RALEIGH – North Carolina is supposedly a “national leader” in early childhood programs. Former Gov. Jim Hunt came up with a catchy name, “Smart Start,” for what has become a $200 million subsidy program for day cares and other service providers. In Charlotte, a program created by the outgoing public school superintendent Eric Smith known as “Bright Beginnings” (again with the alliterative name) has garnered bipartisan support for its attempt to direct resources to intervening early with at-risk preschoolers in the Queen City.

The idea of compelling most taxpayers (including those with their own children to take care of) to subsidize the day-care arrangements of some would not, by itself, have a great deal of political valence. After all, despite mythology to the contrary, most North Carolina families do not make any significant use of paid day care, either in centers or in day-care homes. The vast majority of infants are cared for by mothers, fathers, grandparents, or other relatives; even most older preschoolers are not full-timers in paid care.

In order to sell preschool programs to the general public, you have to argue that “investing” in them will pay off in the future in the form of higher educational achievement, lower welfare spending, lower crimes rates, etc. There are studies that find these kinds of impacts, but unfortunately for preschool advocates they are primarily from laboratory experiments in university settings that have been difficult to replicate out in the real world.

Smart Start, for example, has had some preliminary analysis by the Frank Porter Graham Child Development Center at UNC-Chapel Hill (a friendly evaluator, by the way). You can click on this link here to read my summary of the findings. Basically, the measurable educational gains are nonexistent or so small that it is unlikely they will be sustained over time.

Now we have word, care of a Charlotte Observer story yesterday (click here), that supporters of Bright Beginnings are trying to manipulate the test preparation of third-graders who had spent time in the program in order to claim success. Obviously, if the at-risk children going through Bright Beginnings are identified to teachers, and the latter are encourage to give them extra attention in preparing for standardized tests, any use of such tests to sell the program to politicians would be nothing less than a fraud on taxpayers.

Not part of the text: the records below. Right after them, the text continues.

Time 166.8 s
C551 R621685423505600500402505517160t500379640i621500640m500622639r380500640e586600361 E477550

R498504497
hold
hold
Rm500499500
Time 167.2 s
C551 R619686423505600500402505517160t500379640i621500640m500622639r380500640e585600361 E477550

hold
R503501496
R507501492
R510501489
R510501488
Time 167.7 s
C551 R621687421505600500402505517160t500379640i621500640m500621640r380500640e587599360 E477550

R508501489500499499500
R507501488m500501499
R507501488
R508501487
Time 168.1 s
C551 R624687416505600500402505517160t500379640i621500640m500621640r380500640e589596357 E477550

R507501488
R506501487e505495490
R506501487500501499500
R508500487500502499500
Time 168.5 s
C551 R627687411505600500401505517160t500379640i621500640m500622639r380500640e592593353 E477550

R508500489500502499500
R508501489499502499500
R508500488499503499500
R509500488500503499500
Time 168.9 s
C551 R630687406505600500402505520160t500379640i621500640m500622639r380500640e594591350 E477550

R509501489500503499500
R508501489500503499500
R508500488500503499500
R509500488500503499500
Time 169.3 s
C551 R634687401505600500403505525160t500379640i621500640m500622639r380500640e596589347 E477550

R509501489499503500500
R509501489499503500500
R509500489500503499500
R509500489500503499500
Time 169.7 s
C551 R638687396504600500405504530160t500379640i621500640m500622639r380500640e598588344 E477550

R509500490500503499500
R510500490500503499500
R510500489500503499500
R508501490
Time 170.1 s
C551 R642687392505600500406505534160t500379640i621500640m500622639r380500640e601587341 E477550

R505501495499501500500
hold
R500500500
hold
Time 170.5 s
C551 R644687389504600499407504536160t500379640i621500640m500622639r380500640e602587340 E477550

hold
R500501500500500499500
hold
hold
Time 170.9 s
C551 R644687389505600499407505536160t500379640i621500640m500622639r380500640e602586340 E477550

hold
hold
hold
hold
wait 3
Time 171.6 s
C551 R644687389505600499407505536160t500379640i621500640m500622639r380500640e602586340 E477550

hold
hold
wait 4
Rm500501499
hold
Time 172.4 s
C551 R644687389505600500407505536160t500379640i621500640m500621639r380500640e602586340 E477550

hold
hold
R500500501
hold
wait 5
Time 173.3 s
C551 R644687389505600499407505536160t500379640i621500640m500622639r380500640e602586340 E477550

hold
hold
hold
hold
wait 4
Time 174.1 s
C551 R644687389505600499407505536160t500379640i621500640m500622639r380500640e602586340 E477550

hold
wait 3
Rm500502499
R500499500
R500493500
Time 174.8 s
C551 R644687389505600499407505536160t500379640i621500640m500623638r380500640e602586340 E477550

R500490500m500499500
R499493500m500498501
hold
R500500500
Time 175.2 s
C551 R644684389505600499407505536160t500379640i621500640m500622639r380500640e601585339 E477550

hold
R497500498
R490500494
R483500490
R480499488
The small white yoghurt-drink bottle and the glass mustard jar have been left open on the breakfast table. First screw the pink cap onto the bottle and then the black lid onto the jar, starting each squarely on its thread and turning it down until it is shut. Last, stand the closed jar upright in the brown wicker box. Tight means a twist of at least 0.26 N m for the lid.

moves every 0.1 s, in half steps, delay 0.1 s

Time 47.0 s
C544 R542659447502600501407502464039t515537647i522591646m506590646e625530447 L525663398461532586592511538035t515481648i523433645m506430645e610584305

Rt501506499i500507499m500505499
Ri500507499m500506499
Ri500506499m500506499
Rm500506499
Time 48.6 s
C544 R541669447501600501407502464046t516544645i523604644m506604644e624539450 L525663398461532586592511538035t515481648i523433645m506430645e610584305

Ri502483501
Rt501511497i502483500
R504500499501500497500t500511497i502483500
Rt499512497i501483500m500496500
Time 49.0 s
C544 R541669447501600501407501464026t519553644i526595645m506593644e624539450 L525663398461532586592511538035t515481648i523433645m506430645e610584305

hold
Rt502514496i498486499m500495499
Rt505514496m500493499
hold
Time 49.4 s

It looks like teachers upset about this practice have spilled the beans. I’ve not previously been a big foe of Bright Beginnings (as least as when comparing it to Smart Start, a program not targeted to at-risk children and not designed to accomplish its purported objective) but the latest news instills no confidence in any future claims of success. North Carolina’s largest school district has money problems to address, and has probably just found a good place to achieve budgetary efficiency.